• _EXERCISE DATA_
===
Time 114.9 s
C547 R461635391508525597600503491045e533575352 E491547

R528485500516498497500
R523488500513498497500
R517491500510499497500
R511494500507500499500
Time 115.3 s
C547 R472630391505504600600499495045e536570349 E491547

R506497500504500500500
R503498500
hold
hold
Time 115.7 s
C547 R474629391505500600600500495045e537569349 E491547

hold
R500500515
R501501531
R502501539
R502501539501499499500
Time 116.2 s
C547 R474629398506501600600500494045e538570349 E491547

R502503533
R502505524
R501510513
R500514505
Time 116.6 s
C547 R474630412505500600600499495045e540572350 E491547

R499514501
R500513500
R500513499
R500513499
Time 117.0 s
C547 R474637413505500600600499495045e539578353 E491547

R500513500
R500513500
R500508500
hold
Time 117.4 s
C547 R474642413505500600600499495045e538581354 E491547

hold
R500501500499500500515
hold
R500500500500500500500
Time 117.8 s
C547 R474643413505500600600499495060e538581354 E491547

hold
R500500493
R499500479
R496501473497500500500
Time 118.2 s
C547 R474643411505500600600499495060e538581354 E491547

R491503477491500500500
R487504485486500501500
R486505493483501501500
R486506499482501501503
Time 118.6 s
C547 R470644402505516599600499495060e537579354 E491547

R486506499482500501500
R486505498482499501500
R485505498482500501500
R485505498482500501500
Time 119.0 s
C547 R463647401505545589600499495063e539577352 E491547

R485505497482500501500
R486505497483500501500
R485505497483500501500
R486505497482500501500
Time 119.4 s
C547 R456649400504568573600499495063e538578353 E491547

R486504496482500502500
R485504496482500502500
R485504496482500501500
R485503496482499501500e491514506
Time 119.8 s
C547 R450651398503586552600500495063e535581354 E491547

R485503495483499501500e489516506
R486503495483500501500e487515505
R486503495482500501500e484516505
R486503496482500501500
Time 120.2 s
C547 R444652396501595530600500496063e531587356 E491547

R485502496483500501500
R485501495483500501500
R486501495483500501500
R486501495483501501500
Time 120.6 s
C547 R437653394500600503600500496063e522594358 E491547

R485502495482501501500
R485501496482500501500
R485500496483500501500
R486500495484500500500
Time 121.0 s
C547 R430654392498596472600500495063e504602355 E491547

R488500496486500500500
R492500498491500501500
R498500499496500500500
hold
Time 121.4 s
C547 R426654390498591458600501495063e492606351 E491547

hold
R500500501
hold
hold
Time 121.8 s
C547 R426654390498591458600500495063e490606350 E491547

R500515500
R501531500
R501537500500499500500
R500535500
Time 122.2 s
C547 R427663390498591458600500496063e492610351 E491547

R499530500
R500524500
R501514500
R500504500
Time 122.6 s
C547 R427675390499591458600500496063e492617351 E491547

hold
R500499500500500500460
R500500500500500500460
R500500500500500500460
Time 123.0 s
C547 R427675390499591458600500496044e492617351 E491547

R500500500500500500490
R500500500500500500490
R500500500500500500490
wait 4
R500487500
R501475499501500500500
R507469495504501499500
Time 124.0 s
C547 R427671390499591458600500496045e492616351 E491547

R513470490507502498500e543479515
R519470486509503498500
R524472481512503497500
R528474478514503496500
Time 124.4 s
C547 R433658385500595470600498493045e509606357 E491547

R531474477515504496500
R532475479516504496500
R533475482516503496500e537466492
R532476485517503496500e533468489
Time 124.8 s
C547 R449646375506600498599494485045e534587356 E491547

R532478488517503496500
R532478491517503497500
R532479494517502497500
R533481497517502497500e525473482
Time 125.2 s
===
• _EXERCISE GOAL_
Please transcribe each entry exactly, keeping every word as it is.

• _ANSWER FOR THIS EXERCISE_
Time 114.9 s
C547 R461635391508525597600503491045e533575352 E491547

R528485500516498497500
R523488500513498497500
R517491500510499497500
R511494500507500499500
Time 115.3 s
C547 R472630391505504600600499495045e536570349 E491547

R506497500504500500500
R503498500
hold
hold
Time 115.7 s
C547 R474629391505500600600500495045e537569349 E491547

hold
R500500515
R501501531
R502501539
R502501539501499499500
Time 116.2 s
C547 R474629398506501600600500494045e538570349 E491547

R502503533
R502505524
R501510513
R500514505
Time 116.6 s
C547 R474630412505500600600499495045e540572350 E491547

R499514501
R500513500
R500513499
R500513499
Time 117.0 s
C547 R474637413505500600600499495045e539578353 E491547

R500513500
R500513500
R500508500
hold
Time 117.4 s
C547 R474642413505500600600499495045e538581354 E491547

hold
R500501500499500500515
hold
R500500500500500500500
Time 117.8 s
C547 R474643413505500600600499495060e538581354 E491547

hold
R500500493
R499500479
R496501473497500500500
Time 118.2 s
C547 R474643411505500600600499495060e538581354 E491547

R491503477491500500500
R487504485486500501500
R486505493483501501500
R486506499482501501503
Time 118.6 s
C547 R470644402505516599600499495060e537579354 E491547

R486506499482500501500
R486505498482499501500
R485505498482500501500
R485505498482500501500
Time 119.0 s
C547 R463647401505545589600499495063e539577352 E491547

R485505497482500501500
R486505497483500501500
R485505497483500501500
R486505497482500501500
Time 119.4 s
C547 R456649400504568573600499495063e538578353 E491547

R486504496482500502500
R485504496482500502500
R485504496482500501500
R485503496482499501500e491514506
Time 119.8 s
C547 R450651398503586552600500495063e535581354 E491547

R485503495483499501500e489516506
R486503495483500501500e487515505
R486503495482500501500e484516505
R486503496482500501500
Time 120.2 s
C547 R444652396501595530600500496063e531587356 E491547

R485502496483500501500
R485501495483500501500
R486501495483500501500
R486501495483501501500
Time 120.6 s
C547 R437653394500600503600500496063e522594358 E491547

R485502495482501501500
R485501496482500501500
R485500496483500501500
R486500495484500500500
Time 121.0 s
C547 R430654392498596472600500495063e504602355 E491547

R488500496486500500500
R492500498491500501500
R498500499496500500500
hold
Time 121.4 s
C547 R426654390498591458600501495063e492606351 E491547

hold
R500500501
hold
hold
Time 121.8 s
C547 R426654390498591458600500495063e490606350 E491547

R500515500
R501531500
R501537500500499500500
R500535500
Time 122.2 s
C547 R427663390498591458600500496063e492610351 E491547

R499530500
R500524500
R501514500
R500504500
Time 122.6 s
C547 R427675390499591458600500496063e492617351 E491547

hold
R500499500500500500460
R500500500500500500460
R500500500500500500460
Time 123.0 s
C547 R427675390499591458600500496044e492617351 E491547

R500500500500500500490
R500500500500500500490
R500500500500500500490
wait 4
R500487500
R501475499501500500500
R507469495504501499500
Time 124.0 s
C547 R427671390499591458600500496045e492616351 E491547

R513470490507502498500e543479515
R519470486509503498500
R524472481512503497500
R528474478514503496500
Time 124.4 s
C547 R433658385500595470600498493045e509606357 E491547

R531474477515504496500
R532475479516504496500
R533475482516503496500e537466492
R532476485517503496500e533468489
Time 124.8 s
C547 R449646375506600498599494485045e534587356 E491547

R532478488517503496500
R532478491517503497500
R532479494517502497500
R533481497517502497500e525473482
Time 125.2 s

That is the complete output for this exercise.